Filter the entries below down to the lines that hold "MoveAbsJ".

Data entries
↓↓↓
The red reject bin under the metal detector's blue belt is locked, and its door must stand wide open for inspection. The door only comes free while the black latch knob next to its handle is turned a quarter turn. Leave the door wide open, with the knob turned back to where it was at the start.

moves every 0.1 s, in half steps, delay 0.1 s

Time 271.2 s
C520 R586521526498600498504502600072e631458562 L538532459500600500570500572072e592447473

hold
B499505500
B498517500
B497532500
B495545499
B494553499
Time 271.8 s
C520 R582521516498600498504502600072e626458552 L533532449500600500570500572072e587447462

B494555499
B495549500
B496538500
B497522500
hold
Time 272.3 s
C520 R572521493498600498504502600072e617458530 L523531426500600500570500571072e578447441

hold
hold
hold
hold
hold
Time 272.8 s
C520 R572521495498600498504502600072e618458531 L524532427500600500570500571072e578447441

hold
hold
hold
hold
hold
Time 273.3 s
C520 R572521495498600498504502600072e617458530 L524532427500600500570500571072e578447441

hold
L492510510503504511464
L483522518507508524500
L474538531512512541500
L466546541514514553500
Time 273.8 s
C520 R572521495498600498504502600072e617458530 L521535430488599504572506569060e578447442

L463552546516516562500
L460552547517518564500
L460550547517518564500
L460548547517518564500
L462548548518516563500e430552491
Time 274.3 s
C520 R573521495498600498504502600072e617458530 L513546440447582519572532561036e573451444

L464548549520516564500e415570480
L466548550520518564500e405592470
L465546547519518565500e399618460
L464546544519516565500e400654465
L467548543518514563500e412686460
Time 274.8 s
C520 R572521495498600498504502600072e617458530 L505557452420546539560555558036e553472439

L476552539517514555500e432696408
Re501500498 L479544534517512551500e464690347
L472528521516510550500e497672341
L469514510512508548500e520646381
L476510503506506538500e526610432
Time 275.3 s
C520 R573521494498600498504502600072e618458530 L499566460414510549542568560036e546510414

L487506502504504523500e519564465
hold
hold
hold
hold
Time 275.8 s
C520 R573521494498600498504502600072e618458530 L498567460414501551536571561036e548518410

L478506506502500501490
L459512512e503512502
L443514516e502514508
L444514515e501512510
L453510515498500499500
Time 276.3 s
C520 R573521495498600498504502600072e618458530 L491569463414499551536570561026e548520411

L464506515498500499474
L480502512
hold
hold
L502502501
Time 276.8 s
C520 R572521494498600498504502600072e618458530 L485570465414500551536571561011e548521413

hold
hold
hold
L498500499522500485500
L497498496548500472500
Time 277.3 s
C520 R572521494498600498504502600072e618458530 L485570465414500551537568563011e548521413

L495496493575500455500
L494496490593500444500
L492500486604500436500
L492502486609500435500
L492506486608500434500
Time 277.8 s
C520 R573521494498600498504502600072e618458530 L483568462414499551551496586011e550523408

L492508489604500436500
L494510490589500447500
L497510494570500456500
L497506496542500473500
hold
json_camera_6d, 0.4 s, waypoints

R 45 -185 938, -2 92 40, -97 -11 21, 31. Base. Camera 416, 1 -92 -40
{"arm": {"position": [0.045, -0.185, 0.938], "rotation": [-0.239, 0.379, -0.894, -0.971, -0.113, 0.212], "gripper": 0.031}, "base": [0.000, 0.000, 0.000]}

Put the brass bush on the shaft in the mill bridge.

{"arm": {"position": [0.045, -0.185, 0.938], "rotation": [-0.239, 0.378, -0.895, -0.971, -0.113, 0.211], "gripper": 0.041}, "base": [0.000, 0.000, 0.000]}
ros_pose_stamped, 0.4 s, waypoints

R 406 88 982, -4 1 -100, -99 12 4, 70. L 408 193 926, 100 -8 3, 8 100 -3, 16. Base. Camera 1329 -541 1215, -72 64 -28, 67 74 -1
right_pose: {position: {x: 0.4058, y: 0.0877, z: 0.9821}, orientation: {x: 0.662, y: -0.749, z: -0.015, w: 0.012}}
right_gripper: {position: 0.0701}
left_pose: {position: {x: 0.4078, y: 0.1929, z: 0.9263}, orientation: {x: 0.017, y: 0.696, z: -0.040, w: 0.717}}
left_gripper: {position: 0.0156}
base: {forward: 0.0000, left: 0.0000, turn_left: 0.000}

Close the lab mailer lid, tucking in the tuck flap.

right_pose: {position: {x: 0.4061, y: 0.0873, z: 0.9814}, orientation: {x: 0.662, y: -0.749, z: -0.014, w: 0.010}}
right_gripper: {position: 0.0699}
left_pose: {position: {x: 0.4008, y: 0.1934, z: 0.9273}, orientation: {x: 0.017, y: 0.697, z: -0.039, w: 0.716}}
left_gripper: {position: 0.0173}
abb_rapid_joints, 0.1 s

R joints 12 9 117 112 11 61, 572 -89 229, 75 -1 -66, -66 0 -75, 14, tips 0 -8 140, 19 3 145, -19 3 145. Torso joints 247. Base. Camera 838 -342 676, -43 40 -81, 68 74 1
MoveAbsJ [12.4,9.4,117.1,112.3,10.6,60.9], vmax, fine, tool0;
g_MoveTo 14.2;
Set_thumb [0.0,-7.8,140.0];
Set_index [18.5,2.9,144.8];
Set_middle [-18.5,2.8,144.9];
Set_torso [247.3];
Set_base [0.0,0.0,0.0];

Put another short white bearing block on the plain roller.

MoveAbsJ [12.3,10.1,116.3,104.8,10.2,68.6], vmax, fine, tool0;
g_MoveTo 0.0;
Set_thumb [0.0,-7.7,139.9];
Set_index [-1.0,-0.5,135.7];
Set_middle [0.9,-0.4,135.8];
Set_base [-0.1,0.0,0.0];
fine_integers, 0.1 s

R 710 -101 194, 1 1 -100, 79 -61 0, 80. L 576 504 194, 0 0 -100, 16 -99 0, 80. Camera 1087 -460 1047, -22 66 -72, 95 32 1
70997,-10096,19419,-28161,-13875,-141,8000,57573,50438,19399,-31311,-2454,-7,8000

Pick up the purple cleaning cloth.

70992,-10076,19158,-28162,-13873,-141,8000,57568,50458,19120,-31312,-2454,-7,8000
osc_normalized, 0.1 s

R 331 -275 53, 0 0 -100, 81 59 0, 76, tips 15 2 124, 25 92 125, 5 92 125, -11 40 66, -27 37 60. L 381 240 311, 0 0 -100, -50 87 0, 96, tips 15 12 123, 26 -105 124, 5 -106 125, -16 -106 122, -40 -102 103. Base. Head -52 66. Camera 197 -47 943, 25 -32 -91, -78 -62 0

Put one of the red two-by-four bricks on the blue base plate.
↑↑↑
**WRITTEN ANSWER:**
MoveAbsJ [12.4,9.4,117.1,112.3,10.6,60.9], vmax, fine, tool0;
MoveAbsJ [12.3,10.1,116.3,104.8,10.2,68.6], vmax, fine, tool0;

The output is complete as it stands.